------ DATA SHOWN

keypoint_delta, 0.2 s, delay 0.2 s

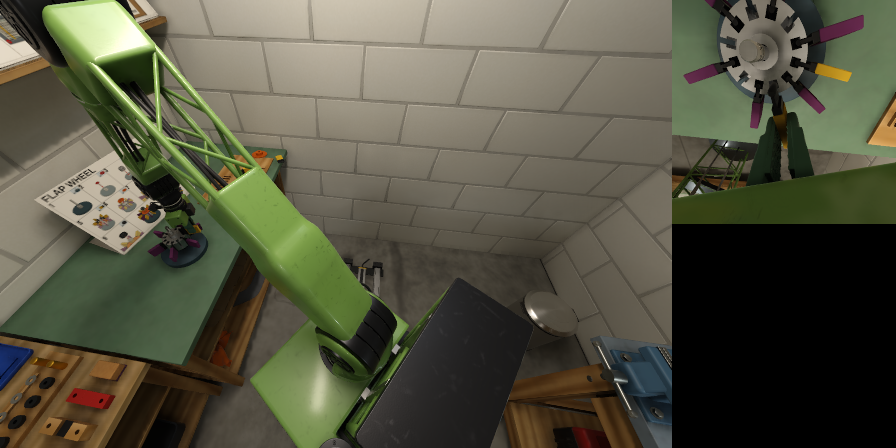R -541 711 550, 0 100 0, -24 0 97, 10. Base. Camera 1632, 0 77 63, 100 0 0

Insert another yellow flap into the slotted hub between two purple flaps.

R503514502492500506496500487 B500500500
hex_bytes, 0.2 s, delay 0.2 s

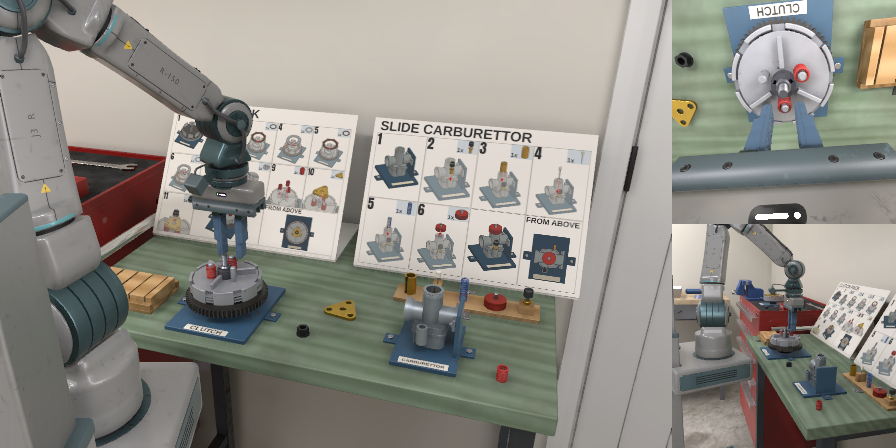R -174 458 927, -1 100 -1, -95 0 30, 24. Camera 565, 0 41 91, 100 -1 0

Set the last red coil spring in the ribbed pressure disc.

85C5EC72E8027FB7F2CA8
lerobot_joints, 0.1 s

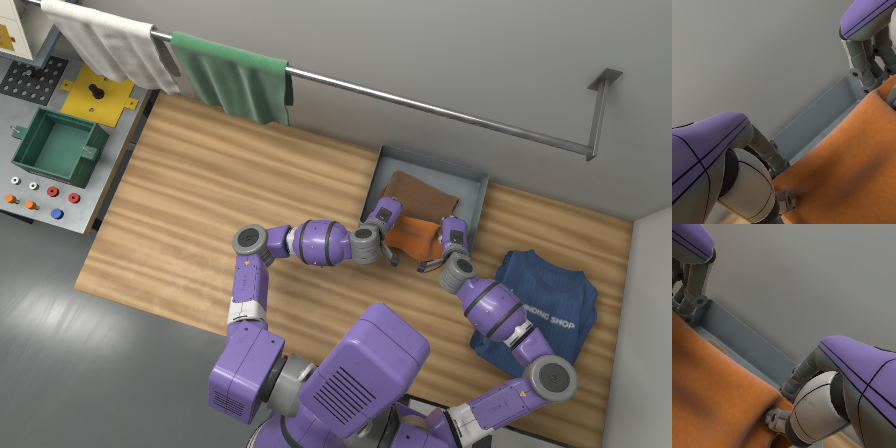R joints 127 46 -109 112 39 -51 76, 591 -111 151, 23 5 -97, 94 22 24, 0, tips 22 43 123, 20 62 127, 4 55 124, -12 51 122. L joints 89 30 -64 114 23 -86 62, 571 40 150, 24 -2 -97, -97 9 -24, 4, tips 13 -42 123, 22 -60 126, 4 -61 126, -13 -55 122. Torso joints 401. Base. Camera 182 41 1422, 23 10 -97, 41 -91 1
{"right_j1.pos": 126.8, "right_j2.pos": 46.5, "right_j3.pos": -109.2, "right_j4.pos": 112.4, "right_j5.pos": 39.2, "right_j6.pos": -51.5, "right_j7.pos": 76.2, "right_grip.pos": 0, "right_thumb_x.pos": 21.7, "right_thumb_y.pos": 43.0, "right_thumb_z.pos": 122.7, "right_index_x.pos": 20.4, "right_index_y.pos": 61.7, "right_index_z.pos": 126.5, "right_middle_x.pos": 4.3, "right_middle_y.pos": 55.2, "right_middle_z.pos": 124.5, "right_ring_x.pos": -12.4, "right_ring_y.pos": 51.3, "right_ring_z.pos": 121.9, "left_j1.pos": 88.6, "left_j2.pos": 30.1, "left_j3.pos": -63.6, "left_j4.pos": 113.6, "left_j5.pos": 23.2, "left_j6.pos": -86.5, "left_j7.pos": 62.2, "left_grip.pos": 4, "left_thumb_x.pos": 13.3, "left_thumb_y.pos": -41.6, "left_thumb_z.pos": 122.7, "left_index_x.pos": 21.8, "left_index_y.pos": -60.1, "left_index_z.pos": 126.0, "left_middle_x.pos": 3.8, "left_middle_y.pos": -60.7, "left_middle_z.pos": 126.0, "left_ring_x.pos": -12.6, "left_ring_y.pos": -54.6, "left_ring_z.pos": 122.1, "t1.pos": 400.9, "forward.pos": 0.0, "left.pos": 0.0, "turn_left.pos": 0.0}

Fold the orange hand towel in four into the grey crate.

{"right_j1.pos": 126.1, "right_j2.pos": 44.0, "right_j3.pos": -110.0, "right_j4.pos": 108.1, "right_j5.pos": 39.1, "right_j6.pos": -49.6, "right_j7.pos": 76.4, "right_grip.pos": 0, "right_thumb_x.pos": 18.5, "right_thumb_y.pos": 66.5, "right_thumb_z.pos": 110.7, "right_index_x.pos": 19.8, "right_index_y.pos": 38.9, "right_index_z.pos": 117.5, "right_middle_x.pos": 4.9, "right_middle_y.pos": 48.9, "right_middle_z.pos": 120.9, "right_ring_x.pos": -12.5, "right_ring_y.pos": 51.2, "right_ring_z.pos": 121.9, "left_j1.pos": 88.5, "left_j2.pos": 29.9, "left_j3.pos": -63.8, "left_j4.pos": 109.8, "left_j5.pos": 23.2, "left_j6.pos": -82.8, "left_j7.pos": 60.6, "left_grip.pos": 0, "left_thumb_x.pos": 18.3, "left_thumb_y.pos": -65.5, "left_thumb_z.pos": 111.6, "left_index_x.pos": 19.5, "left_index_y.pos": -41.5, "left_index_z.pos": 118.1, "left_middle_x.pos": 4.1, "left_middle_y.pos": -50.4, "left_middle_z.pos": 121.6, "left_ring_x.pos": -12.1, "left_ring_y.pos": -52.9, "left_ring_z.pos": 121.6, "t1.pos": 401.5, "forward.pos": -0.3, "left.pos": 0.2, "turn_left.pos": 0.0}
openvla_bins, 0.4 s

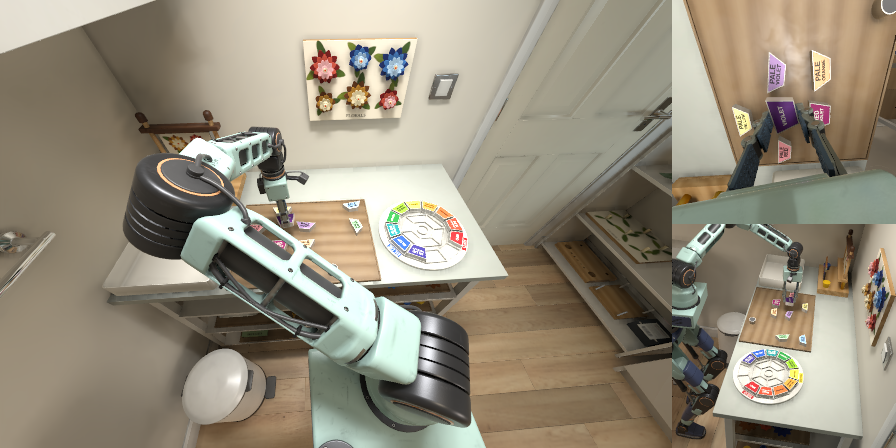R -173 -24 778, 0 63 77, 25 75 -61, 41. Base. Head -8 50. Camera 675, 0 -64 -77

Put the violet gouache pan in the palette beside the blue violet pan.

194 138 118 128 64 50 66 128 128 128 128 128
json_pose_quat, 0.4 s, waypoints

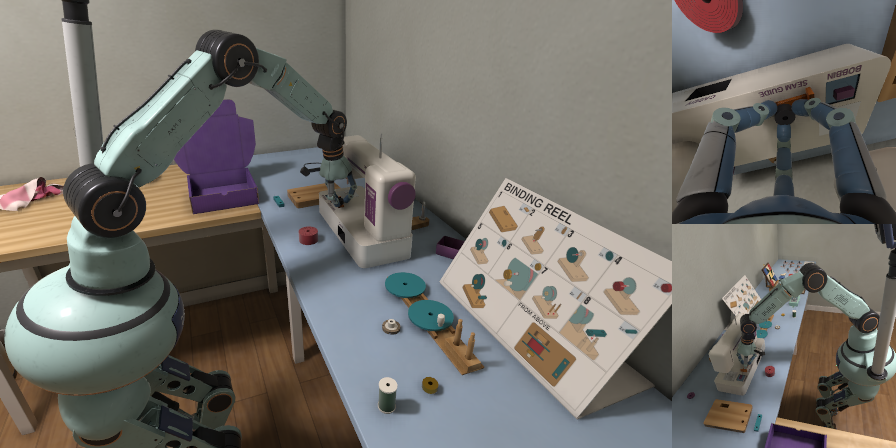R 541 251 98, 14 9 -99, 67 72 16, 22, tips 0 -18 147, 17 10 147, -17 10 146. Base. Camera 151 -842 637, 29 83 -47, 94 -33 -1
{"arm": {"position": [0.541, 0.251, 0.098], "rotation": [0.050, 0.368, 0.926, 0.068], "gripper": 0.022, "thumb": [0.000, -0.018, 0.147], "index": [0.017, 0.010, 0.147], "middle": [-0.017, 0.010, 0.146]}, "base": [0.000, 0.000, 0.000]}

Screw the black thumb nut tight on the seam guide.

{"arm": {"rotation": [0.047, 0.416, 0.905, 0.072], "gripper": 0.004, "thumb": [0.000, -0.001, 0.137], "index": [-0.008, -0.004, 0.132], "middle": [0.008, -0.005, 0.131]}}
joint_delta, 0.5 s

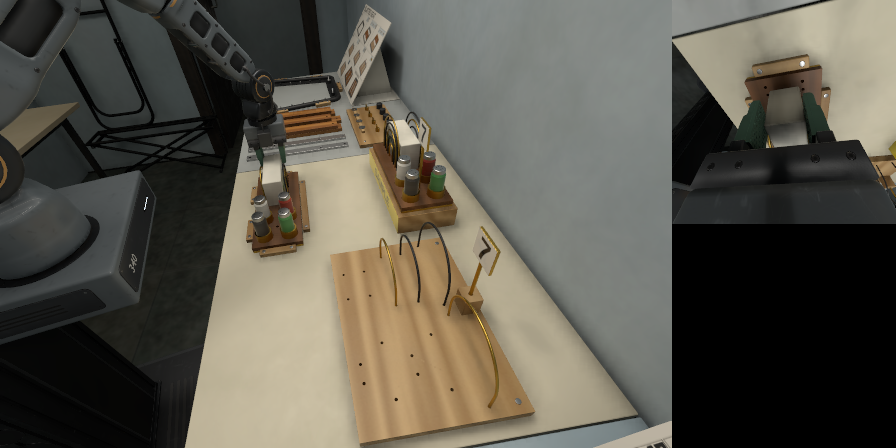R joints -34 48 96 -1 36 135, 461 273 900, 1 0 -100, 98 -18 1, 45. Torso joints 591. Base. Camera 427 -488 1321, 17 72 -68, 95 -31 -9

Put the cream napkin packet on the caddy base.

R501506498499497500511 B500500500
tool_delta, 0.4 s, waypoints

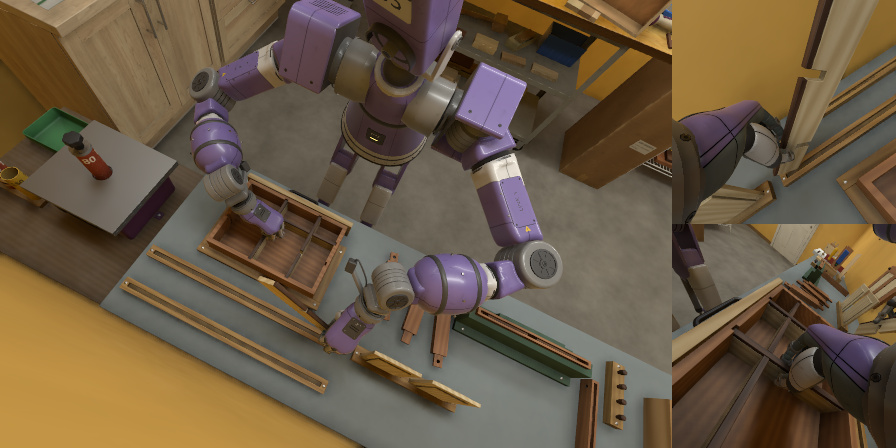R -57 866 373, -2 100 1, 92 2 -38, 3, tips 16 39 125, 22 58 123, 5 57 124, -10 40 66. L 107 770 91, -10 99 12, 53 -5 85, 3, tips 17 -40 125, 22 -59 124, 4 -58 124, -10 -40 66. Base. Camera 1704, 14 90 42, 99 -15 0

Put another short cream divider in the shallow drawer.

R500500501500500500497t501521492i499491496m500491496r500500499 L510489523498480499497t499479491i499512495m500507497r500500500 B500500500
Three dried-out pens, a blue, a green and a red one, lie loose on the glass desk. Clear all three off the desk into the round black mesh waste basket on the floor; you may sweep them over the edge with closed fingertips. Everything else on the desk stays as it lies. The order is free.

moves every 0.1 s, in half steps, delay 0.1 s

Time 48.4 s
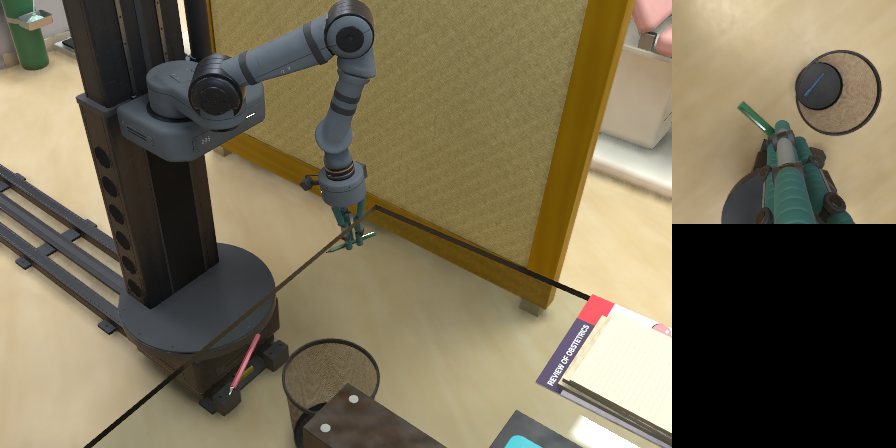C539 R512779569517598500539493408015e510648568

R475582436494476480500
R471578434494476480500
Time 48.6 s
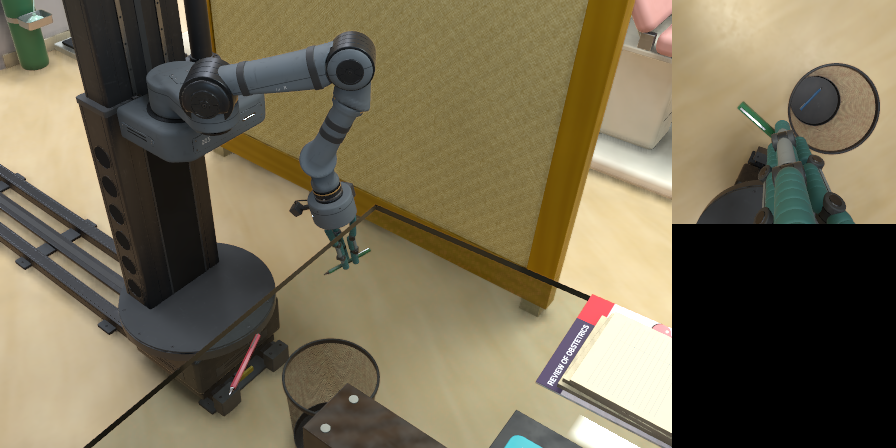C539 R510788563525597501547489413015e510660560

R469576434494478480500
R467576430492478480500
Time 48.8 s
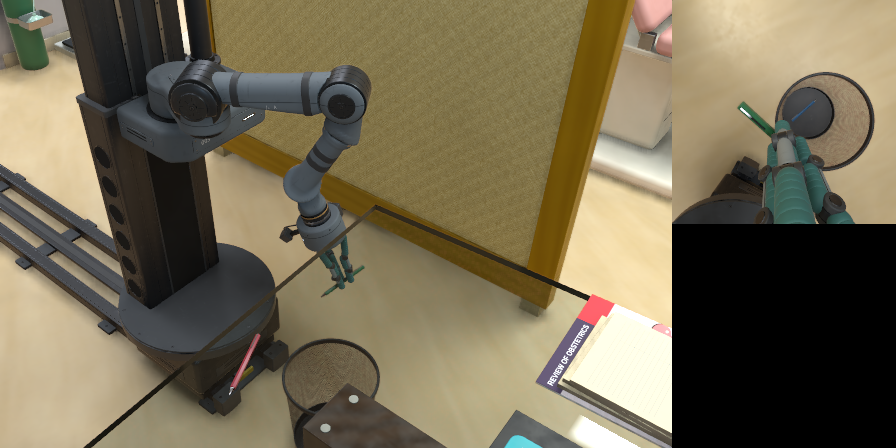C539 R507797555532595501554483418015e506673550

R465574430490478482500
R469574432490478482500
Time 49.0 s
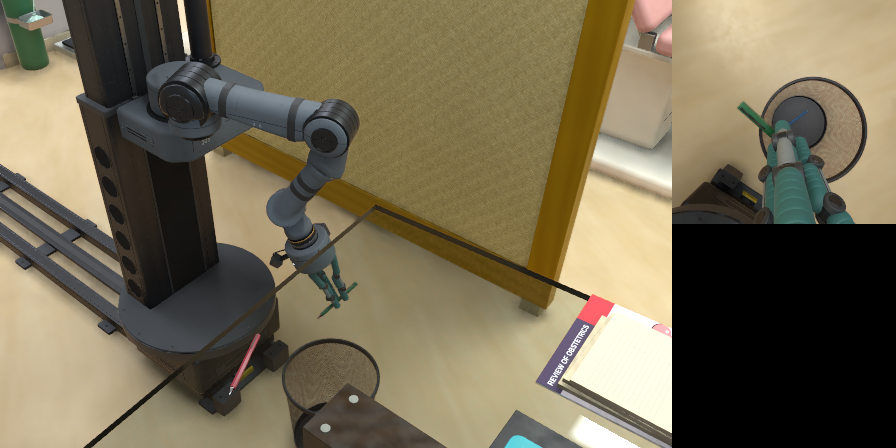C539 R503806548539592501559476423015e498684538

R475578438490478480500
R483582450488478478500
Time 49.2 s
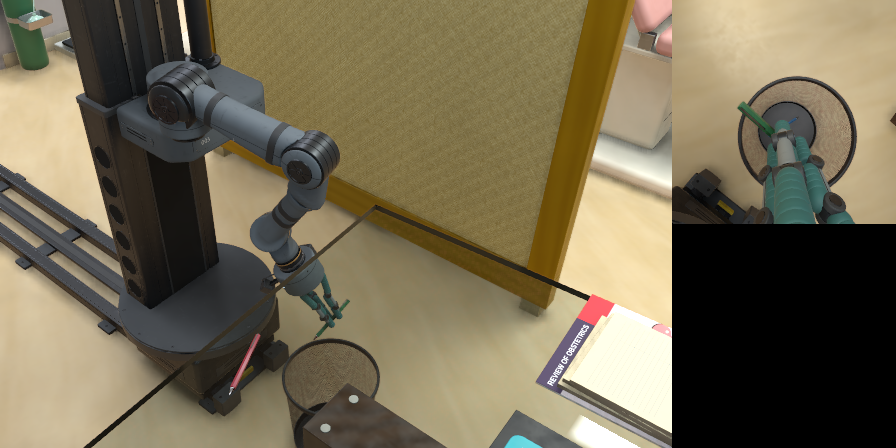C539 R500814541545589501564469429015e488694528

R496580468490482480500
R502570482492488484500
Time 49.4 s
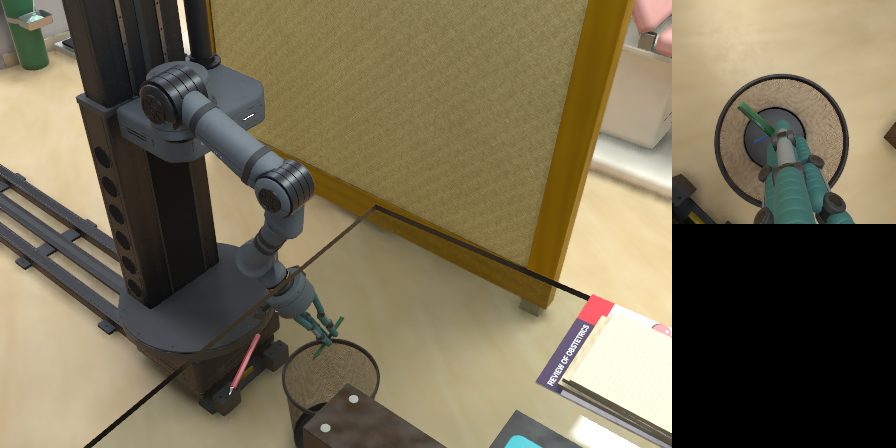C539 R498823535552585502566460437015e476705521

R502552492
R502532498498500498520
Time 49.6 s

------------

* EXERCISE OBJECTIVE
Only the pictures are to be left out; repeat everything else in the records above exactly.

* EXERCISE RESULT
keypoint_delta, 0.2 s, delay 0.2 s

R -541 711 550, 0 100 0, -24 0 97, 10. Base. Camera 1632, 0 77 63, 100 0 0

Insert another yellow flap into the slotted hub between two purple flaps.

R503514502492500506496500487 B500500500
hex_bytes, 0.2 s, delay 0.2 s

R -174 458 927, -1 100 -1, -95 0 30, 24. Camera 565, 0 41 91, 100 -1 0

Set the last red coil spring in the ribbed pressure disc.

85C5EC72E8027FB7F2CA8
lerobot_joints, 0.1 s

R joints 127 46 -109 112 39 -51 76, 591 -111 151, 23 5 -97, 94 22 24, 0, tips 22 43 123, 20 62 127, 4 55 124, -12 51 122. L joints 89 30 -64 114 23 -86 62, 571 40 150, 24 -2 -97, -97 9 -24, 4, tips 13 -42 123, 22 -60 126, 4 -61 126, -13 -55 122. Torso joints 401. Base. Camera 182 41 1422, 23 10 -97, 41 -91 1
{"right_j1.pos": 126.8, "right_j2.pos": 46.5, "right_j3.pos": -109.2, "right_j4.pos": 112.4, "right_j5.pos": 39.2, "right_j6.pos": -51.5, "right_j7.pos": 76.2, "right_grip.pos": 0, "right_thumb_x.pos": 21.7, "right_thumb_y.pos": 43.0, "right_thumb_z.pos": 122.7, "right_index_x.pos": 20.4, "right_index_y.pos": 61.7, "right_index_z.pos": 126.5, "right_middle_x.pos": 4.3, "right_middle_y.pos": 55.2, "right_middle_z.pos": 124.5, "right_ring_x.pos": -12.4, "right_ring_y.pos": 51.3, "right_ring_z.pos": 121.9, "left_j1.pos": 88.6, "left_j2.pos": 30.1, "left_j3.pos": -63.6, "left_j4.pos": 113.6, "left_j5.pos": 23.2, "left_j6.pos": -86.5, "left_j7.pos": 62.2, "left_grip.pos": 4, "left_thumb_x.pos": 13.3, "left_thumb_y.pos": -41.6, "left_thumb_z.pos": 122.7, "left_index_x.pos": 21.8, "left_index_y.pos": -60.1, "left_index_z.pos": 126.0, "left_middle_x.pos": 3.8, "left_middle_y.pos": -60.7, "left_middle_z.pos": 126.0, "left_ring_x.pos": -12.6, "left_ring_y.pos": -54.6, "left_ring_z.pos": 122.1, "t1.pos": 400.9, "forward.pos": 0.0, "left.pos": 0.0, "turn_left.pos": 0.0}

Fold the orange hand towel in four into the grey crate.

{"right_j1.pos": 126.1, "right_j2.pos": 44.0, "right_j3.pos": -110.0, "right_j4.pos": 108.1, "right_j5.pos": 39.1, "right_j6.pos": -49.6, "right_j7.pos": 76.4, "right_grip.pos": 0, "right_thumb_x.pos": 18.5, "right_thumb_y.pos": 66.5, "right_thumb_z.pos": 110.7, "right_index_x.pos": 19.8, "right_index_y.pos": 38.9, "right_index_z.pos": 117.5, "right_middle_x.pos": 4.9, "right_middle_y.pos": 48.9, "right_middle_z.pos": 120.9, "right_ring_x.pos": -12.5, "right_ring_y.pos": 51.2, "right_ring_z.pos": 121.9, "left_j1.pos": 88.5, "left_j2.pos": 29.9, "left_j3.pos": -63.8, "left_j4.pos": 109.8, "left_j5.pos": 23.2, "left_j6.pos": -82.8, "left_j7.pos": 60.6, "left_grip.pos": 0, "left_thumb_x.pos": 18.3, "left_thumb_y.pos": -65.5, "left_thumb_z.pos": 111.6, "left_index_x.pos": 19.5, "left_index_y.pos": -41.5, "left_index_z.pos": 118.1, "left_middle_x.pos": 4.1, "left_middle_y.pos": -50.4, "left_middle_z.pos": 121.6, "left_ring_x.pos": -12.1, "left_ring_y.pos": -52.9, "left_ring_z.pos": 121.6, "t1.pos": 401.5, "forward.pos": -0.3, "left.pos": 0.2, "turn_left.pos": 0.0}
openvla_bins, 0.4 s

R -173 -24 778, 0 63 77, 25 75 -61, 41. Base. Head -8 50. Camera 675, 0 -64 -77

Put the violet gouache pan in the palette beside the blue violet pan.

194 138 118 128 64 50 66 128 128 128 128 128
json_pose_quat, 0.4 s, waypoints

R 541 251 98, 14 9 -99, 67 72 16, 22, tips 0 -18 147, 17 10 147, -17 10 146. Base. Camera 151 -842 637, 29 83 -47, 94 -33 -1
{"arm": {"position": [0.541, 0.251, 0.098], "rotation": [0.050, 0.368, 0.926, 0.068], "gripper": 0.022, "thumb": [0.000, -0.018, 0.147], "index": [0.017, 0.010, 0.147], "middle": [-0.017, 0.010, 0.146]}, "base": [0.000, 0.000, 0.000]}

Screw the black thumb nut tight on the seam guide.

{"arm": {"rotation": [0.047, 0.416, 0.905, 0.072], "gripper": 0.004, "thumb": [0.000, -0.001, 0.137], "index": [-0.008, -0.004, 0.132], "middle": [0.008, -0.005, 0.131]}}
joint_delta, 0.5 s

R joints -34 48 96 -1 36 135, 461 273 900, 1 0 -100, 98 -18 1, 45. Torso joints 591. Base. Camera 427 -488 1321, 17 72 -68, 95 -31 -9

Put the cream napkin packet on the caddy base.

R501506498499497500511 B500500500
tool_delta, 0.4 s, waypoints

R -57 866 373, -2 100 1, 92 2 -38, 3, tips 16 39 125, 22 58 123, 5 57 124, -10 40 66. L 107 770 91, -10 99 12, 53 -5 85, 3, tips 17 -40 125, 22 -59 124, 4 -58 124, -10 -40 66. Base. Camera 1704, 14 90 42, 99 -15 0

Put another short cream divider in the shallow drawer.

R500500501500500500497t501521492i499491496m500491496r500500499 L510489523498480499497t499479491i499512495m500507497r500500500 B500500500
Three dried-out pens, a blue, a green and a red one, lie loose on the glass desk. Clear all three off the desk into the round black mesh waste basket on the floor; you may sweep them over the edge with closed fingertips. Everything else on the desk stays as it lies. The order is free.

moves every 0.1 s, in half steps, delay 0.1 s

Time 48.4 s
C539 R512779569517598500539493408015e510648568

R475582436494476480500
R471578434494476480500
Time 48.6 s
C539 R510788563525597501547489413015e510660560

R469576434494478480500
R467576430492478480500
Time 48.8 s
C539 R507797555532595501554483418015e506673550

R465574430490478482500
R469574432490478482500
Time 49.0 s
C539 R503806548539592501559476423015e498684538

R475578438490478480500
R483582450488478478500
Time 49.2 s
C539 R500814541545589501564469429015e488694528

R496580468490482480500
R502570482492488484500
Time 49.4 s
C539 R498823535552585502566460437015e476705521

R502552492
R502532498498500498520
Time 49.6 s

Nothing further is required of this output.